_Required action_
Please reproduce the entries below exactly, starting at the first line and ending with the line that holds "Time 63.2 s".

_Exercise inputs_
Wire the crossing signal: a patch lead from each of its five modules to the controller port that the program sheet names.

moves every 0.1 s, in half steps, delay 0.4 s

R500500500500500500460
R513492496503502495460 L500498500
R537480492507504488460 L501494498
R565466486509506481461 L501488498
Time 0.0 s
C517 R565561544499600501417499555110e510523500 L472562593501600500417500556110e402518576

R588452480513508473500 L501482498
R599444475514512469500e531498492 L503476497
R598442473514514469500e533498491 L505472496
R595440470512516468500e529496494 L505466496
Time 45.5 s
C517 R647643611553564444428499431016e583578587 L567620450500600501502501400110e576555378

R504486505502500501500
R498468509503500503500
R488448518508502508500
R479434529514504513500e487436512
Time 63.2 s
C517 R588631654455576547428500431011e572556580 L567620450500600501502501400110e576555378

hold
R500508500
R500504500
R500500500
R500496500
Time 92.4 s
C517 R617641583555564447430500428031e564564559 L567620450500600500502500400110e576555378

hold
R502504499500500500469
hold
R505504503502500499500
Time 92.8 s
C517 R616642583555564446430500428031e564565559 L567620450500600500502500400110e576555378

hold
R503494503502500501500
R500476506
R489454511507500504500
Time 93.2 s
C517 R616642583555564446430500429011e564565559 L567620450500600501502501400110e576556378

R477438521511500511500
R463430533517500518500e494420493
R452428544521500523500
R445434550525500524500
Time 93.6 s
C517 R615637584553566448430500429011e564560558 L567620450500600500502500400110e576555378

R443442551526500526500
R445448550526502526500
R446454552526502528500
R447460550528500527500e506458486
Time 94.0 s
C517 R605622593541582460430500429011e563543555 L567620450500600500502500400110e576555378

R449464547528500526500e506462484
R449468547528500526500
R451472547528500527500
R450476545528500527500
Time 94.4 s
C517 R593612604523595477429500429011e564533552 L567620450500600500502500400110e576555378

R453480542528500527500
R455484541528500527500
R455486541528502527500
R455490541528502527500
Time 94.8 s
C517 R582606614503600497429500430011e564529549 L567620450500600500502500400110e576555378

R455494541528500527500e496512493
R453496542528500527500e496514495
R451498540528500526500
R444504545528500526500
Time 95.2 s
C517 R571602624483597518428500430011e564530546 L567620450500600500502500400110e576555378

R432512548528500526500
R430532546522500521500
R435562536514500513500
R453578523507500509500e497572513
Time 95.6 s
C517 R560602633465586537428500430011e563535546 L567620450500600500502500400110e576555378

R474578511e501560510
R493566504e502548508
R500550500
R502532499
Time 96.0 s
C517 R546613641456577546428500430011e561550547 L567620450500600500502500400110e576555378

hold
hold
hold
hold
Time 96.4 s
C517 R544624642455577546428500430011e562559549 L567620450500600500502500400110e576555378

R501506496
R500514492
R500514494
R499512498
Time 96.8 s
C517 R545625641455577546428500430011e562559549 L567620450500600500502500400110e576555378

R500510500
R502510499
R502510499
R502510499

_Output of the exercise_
Wire the crossing signal: a patch lead from each of its five modules to the controller port that the program sheet names.

moves every 0.1 s, in half steps, delay 0.4 s

R500500500500500500460
R513492496503502495460 L500498500
R537480492507504488460 L501494498
R565466486509506481461 L501488498
Time 0.0 s
C517 R565561544499600501417499555110e510523500 L472562593501600500417500556110e402518576

R588452480513508473500 L501482498
R599444475514512469500e531498492 L503476497
R598442473514514469500e533498491 L505472496
R595440470512516468500e529496494 L505466496
Time 45.5 s
C517 R647643611553564444428499431016e583578587 L567620450500600501502501400110e576555378

R504486505502500501500
R498468509503500503500
R488448518508502508500
R479434529514504513500e487436512
Time 63.2 s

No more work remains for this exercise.